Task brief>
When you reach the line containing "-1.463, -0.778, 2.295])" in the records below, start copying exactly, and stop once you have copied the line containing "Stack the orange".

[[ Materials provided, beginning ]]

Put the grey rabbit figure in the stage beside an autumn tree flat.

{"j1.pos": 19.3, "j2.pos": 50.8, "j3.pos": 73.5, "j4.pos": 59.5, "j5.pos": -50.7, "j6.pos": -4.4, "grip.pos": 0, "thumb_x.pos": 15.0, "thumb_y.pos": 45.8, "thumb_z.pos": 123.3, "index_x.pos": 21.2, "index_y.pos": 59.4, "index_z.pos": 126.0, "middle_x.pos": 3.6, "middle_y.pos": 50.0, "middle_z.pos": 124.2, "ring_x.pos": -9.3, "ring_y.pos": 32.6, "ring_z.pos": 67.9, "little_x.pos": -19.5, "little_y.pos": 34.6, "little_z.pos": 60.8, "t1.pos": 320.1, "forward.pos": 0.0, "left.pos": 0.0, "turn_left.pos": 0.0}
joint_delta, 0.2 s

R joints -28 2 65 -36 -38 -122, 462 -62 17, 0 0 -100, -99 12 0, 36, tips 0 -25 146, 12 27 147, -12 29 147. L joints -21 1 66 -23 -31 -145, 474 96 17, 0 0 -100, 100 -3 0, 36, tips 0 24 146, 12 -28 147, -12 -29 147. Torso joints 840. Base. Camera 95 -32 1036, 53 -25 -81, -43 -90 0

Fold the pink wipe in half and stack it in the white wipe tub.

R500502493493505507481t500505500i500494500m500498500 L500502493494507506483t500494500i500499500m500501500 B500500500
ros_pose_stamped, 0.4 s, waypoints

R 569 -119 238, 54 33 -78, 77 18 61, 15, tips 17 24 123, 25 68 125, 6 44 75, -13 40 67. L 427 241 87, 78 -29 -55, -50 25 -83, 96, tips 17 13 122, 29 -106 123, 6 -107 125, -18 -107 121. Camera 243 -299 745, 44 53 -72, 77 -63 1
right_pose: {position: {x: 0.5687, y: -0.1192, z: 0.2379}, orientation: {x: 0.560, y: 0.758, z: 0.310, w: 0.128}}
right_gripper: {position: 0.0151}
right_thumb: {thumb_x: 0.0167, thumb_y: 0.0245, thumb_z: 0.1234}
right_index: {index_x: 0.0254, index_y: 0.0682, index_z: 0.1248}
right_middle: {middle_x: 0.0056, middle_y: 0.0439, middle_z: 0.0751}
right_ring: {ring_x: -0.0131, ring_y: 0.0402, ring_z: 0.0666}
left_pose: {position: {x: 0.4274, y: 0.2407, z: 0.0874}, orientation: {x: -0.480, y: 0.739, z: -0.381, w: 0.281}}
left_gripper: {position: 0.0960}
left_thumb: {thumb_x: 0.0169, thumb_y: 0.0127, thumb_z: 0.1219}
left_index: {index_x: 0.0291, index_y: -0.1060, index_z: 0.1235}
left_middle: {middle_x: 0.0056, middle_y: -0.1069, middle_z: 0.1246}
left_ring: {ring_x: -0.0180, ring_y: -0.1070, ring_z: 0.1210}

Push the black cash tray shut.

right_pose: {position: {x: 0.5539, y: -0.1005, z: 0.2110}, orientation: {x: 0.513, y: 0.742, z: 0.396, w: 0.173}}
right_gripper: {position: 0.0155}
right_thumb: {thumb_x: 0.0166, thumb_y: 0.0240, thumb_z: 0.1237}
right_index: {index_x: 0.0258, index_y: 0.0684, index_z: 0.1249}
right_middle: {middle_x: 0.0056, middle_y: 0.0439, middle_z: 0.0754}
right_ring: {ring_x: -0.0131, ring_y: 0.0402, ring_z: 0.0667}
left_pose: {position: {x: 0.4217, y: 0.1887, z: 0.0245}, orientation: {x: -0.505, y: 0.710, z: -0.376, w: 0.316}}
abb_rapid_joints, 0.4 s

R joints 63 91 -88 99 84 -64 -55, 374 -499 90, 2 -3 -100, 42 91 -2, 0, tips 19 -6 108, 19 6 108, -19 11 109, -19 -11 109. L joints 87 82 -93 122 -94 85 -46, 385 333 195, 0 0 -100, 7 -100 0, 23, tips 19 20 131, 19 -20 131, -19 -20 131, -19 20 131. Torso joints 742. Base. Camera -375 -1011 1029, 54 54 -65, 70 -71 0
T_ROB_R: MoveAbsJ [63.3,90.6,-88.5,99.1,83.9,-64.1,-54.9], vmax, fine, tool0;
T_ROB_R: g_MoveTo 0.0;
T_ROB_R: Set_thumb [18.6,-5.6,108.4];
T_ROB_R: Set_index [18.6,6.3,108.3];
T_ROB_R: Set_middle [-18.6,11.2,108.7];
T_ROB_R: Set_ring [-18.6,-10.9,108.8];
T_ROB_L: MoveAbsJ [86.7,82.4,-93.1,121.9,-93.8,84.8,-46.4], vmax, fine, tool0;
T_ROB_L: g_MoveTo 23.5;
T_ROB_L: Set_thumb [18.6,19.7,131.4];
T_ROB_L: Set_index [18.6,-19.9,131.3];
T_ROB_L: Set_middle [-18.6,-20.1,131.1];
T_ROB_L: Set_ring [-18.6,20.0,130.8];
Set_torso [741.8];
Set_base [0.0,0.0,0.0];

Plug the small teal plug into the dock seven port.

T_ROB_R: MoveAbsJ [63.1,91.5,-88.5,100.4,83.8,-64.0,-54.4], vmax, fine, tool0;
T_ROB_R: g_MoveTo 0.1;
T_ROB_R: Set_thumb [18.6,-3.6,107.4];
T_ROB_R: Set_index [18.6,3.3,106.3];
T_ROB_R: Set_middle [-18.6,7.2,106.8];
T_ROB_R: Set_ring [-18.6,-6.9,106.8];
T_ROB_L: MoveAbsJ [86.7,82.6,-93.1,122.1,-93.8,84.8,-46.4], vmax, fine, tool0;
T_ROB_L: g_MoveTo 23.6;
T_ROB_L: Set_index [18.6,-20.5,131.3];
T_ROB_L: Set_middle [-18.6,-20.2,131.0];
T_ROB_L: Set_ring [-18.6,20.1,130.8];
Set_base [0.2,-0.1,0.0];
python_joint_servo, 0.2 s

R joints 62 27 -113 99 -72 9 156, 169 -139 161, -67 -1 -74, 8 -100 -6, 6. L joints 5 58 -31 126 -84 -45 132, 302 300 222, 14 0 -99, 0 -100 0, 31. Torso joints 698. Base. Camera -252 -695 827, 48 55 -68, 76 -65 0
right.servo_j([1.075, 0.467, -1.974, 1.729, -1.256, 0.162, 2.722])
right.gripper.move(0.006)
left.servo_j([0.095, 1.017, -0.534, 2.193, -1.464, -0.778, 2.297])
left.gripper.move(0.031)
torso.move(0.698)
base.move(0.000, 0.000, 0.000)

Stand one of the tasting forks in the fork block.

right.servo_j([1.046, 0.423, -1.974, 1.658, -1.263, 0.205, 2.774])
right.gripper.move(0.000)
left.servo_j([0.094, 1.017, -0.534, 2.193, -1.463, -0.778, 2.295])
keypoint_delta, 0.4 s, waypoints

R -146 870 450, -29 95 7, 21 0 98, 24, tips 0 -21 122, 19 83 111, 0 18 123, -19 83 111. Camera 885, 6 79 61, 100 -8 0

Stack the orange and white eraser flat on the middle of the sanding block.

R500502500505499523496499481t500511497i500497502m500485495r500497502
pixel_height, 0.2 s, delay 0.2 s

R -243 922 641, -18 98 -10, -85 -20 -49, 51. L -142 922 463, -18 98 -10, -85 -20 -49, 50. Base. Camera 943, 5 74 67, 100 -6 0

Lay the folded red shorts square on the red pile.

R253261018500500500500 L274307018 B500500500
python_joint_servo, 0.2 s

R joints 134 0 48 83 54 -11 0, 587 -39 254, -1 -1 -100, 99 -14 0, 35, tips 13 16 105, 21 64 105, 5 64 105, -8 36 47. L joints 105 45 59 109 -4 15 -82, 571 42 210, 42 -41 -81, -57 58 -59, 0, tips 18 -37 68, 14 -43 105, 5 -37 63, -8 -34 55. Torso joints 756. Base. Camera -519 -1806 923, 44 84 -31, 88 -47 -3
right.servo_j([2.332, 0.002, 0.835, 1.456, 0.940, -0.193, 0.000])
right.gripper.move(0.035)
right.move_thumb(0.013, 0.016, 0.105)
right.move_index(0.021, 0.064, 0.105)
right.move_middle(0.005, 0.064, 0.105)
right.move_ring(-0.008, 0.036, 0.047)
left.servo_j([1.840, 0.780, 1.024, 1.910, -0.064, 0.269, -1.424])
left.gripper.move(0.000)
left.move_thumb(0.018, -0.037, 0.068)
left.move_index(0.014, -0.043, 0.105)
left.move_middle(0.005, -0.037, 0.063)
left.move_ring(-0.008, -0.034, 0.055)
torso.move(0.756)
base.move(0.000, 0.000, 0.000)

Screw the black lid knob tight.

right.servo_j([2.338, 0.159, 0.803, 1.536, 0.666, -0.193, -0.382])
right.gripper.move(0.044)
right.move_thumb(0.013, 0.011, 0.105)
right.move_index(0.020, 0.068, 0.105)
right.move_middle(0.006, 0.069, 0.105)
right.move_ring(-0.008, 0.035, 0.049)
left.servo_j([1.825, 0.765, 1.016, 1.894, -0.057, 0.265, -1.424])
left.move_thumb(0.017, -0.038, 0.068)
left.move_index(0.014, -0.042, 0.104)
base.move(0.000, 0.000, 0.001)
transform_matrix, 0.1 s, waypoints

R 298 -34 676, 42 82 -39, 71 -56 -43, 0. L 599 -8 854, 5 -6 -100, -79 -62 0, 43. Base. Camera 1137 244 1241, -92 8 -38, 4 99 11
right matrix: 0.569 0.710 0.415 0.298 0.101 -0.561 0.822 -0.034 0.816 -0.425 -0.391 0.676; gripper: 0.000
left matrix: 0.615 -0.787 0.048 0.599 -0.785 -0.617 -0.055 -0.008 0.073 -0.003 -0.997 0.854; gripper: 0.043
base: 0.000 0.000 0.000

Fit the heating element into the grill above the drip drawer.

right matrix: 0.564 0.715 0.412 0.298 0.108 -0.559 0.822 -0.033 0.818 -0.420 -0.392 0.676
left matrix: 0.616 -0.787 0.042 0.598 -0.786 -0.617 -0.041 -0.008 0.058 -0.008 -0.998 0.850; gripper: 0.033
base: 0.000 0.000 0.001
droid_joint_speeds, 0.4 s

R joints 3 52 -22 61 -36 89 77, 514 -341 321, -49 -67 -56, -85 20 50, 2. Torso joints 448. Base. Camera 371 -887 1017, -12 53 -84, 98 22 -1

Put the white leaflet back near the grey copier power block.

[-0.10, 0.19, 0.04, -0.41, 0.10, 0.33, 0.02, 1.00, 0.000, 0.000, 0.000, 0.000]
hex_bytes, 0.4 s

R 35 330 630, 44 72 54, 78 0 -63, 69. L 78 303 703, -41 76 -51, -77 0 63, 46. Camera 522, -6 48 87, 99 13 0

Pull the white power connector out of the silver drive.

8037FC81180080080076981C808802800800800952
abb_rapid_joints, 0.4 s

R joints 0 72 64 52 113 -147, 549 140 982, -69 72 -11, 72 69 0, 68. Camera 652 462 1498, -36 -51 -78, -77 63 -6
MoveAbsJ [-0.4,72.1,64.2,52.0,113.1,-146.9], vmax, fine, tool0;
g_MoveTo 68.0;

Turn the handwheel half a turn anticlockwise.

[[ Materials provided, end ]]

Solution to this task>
left.servo_j([0.094, 1.017, -0.534, 2.193, -1.463, -0.778, 2.295])
keypoint_delta, 0.4 s, waypoints

R -146 870 450, -29 95 7, 21 0 98, 24, tips 0 -21 122, 19 83 111, 0 18 123, -19 83 111. Camera 885, 6 79 61, 100 -8 0

Stack the orange and white eraser flat on the middle of the sanding block.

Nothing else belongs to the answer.